In this paper we investigate the time decay of the solutions for a thermoelastic plate with voids in the cases when the heat conduction is modeled by the Fourier law and when it is modeled by the type III theory (with and without the inertial term). In all situations we show that, in general, the strong stability holds. In particular, we show slow decay of solutions for the Fourier case, that is, the solutions do not decay exponentially to zero (in general).

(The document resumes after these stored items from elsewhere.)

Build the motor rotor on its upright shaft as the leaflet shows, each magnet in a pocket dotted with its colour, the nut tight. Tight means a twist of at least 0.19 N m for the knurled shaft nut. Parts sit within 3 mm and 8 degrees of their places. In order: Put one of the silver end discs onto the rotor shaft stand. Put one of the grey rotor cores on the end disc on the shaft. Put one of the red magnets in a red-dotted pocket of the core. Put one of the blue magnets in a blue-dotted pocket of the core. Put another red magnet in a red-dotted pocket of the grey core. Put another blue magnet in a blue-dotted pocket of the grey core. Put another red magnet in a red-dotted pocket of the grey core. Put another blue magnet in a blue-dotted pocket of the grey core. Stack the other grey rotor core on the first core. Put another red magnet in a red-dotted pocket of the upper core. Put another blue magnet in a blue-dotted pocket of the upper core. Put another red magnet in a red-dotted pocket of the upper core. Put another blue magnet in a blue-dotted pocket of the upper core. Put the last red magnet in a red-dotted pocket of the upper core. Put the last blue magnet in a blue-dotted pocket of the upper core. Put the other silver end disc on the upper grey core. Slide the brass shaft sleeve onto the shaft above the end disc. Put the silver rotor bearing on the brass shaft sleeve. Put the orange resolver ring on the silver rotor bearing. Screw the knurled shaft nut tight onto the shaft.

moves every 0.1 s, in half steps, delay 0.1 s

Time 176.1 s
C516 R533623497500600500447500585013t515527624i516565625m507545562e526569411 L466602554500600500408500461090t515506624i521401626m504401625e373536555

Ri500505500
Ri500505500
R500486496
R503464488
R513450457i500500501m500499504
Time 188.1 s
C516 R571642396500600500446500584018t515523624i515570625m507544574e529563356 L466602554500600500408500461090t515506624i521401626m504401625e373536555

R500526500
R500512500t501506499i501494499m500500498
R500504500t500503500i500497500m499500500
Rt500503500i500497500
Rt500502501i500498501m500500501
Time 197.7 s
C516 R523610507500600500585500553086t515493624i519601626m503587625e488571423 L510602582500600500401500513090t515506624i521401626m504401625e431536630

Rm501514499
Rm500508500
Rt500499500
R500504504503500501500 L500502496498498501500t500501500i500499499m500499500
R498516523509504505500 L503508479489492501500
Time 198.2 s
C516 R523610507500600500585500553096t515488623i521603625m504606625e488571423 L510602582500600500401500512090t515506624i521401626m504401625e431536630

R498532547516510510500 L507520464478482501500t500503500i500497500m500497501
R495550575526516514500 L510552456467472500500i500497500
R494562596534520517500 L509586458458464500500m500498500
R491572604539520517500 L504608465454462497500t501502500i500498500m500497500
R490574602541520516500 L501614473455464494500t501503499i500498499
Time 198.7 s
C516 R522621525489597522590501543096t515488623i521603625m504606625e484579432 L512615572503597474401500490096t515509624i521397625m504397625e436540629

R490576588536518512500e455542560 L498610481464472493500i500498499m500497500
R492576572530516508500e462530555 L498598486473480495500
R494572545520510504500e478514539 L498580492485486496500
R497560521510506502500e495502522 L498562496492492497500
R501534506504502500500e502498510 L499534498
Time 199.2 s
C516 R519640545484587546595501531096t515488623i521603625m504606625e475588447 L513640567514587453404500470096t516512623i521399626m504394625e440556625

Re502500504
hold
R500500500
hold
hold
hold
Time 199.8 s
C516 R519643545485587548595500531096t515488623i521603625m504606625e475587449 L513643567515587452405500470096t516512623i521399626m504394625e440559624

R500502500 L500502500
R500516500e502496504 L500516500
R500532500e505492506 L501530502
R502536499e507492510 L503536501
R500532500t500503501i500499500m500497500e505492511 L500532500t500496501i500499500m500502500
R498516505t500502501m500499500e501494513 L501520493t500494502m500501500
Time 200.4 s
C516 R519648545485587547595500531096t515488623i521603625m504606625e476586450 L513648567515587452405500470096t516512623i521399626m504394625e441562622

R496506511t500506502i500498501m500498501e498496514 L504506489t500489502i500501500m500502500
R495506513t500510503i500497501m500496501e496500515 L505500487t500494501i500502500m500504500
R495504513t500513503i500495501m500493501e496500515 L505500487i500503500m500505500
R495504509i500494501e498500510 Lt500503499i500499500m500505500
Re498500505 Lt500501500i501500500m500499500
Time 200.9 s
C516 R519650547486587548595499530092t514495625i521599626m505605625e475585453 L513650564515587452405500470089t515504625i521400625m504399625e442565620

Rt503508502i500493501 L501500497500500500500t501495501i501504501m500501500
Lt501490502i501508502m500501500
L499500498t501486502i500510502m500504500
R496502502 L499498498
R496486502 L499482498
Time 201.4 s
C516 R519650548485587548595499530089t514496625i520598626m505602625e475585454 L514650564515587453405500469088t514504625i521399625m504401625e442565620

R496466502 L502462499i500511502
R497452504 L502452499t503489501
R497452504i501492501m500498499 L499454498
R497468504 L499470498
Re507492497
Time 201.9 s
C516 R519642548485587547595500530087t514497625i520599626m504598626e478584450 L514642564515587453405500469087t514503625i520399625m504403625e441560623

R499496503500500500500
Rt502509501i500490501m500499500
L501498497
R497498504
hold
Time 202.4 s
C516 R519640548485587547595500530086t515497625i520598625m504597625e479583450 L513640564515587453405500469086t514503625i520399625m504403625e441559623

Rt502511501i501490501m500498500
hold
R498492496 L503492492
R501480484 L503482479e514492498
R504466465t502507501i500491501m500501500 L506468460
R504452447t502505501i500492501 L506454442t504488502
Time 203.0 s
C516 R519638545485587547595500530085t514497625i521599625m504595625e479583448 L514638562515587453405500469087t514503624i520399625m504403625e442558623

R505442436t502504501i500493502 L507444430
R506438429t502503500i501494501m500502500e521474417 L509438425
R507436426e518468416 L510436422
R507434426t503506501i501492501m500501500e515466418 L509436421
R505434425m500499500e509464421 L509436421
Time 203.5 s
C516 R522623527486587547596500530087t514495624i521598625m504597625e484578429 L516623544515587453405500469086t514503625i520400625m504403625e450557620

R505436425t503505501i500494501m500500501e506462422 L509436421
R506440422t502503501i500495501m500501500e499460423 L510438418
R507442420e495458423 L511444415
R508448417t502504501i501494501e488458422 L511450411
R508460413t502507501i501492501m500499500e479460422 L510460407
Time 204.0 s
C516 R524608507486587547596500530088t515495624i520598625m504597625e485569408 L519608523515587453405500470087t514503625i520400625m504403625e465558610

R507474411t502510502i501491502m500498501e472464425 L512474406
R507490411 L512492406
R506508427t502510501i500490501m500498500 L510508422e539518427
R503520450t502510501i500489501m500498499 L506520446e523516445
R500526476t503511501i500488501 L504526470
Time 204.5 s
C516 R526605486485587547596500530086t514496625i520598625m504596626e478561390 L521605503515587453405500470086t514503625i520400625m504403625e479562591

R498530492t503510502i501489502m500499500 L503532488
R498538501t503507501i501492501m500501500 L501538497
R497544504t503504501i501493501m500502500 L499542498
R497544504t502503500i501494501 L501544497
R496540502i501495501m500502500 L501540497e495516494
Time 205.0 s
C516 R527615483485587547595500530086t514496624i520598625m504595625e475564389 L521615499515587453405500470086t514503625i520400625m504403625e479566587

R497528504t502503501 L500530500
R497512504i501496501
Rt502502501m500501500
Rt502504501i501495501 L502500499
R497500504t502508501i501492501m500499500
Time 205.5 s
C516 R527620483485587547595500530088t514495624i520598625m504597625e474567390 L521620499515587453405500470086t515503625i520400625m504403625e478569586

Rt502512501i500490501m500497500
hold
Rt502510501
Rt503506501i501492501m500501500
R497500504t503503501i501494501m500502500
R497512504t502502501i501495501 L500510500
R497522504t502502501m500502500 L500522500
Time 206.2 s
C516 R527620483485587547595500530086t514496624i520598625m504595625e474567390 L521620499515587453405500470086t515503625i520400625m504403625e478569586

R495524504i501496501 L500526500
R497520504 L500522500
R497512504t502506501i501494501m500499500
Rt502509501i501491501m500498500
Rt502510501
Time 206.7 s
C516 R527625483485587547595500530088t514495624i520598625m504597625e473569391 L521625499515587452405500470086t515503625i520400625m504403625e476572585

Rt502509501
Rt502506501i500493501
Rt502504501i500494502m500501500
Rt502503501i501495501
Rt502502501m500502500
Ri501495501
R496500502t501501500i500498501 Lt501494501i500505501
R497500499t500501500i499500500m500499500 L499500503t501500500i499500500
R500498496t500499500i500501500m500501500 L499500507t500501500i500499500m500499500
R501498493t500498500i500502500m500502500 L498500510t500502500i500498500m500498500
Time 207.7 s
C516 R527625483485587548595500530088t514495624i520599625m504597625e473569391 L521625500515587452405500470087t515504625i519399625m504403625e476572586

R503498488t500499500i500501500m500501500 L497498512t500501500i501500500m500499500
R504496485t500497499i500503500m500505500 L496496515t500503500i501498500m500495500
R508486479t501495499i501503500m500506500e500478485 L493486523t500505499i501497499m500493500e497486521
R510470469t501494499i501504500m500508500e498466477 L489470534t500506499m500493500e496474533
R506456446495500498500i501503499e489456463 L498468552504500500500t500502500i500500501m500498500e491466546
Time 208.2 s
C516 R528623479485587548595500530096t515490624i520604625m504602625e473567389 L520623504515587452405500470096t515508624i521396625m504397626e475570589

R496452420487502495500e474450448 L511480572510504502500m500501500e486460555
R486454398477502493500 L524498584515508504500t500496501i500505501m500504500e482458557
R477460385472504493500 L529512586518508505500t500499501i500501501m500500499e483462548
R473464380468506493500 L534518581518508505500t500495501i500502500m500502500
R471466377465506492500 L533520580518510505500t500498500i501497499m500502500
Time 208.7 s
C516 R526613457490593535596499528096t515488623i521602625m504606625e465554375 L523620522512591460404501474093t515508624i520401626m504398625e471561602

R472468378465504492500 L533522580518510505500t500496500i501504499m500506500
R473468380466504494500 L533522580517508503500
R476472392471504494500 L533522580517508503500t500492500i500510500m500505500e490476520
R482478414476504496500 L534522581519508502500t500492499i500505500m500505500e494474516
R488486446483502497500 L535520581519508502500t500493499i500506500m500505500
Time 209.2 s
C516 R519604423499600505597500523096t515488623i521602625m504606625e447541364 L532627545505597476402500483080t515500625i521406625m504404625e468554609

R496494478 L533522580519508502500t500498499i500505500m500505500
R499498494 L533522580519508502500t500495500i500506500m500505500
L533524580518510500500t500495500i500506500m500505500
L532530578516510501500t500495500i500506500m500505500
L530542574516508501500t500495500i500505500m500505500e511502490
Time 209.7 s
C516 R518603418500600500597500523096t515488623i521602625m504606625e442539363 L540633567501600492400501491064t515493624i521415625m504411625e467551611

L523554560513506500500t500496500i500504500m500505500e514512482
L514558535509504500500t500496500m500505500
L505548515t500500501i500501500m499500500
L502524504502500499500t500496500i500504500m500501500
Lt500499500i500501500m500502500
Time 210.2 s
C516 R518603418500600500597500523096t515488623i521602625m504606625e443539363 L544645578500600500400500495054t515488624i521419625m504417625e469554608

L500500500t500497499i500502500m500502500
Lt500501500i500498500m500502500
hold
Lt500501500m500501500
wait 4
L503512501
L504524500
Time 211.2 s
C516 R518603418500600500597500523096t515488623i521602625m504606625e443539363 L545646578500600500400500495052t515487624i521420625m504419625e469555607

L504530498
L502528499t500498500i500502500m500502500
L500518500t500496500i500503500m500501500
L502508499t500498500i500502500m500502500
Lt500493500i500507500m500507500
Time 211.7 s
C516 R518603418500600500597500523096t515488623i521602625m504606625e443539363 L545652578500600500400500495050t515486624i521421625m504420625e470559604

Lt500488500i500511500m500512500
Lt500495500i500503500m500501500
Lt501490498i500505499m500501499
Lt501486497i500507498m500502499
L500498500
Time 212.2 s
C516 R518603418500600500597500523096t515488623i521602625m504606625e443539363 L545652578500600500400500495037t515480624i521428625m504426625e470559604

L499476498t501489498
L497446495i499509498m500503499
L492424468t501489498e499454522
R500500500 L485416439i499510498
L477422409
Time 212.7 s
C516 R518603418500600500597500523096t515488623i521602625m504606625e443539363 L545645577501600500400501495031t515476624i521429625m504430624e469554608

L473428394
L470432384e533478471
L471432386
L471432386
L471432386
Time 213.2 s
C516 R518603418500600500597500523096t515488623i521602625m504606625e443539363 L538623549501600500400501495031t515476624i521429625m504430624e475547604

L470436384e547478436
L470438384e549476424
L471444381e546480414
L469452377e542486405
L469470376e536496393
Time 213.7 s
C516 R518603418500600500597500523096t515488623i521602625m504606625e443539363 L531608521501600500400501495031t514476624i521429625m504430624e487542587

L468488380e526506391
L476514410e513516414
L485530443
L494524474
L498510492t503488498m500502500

However, if the coefficients satisfy a new relationship involving the inertial coefficient (singular case), we characterize the exponential decay of solutions. On the other hand, for the type III theory the situation is very different and we prove that generically the solutions decay to zero exponentially. This is another striking aspect when we compare both theories. This difference is a consequence of the couplings appearing in the type III case which are not present in the case of the Fourier law.

在本文中，我们研究了在热传导由傅立叶定律建模和由 III 类理论（有和没有惯性项）建模的情况下，具有空隙的热弹性板的解的时间衰减。在所有情况下，我们表明，一般来说，强稳定性成立。特别是，我们展示了傅立叶情况下解的缓慢衰减，也就是说，解不会以指数方式衰减到零（通常）。然而，如果系数满足涉及惯性系数的新关系（奇异情况），我们表征解的指数衰减。另一方面，对于 III 类理论，情况非常不同，我们证明了一般情况下，解决方案以指数方式衰减到零。当我们比较这两种理论时，这是另一个引人注目的方面。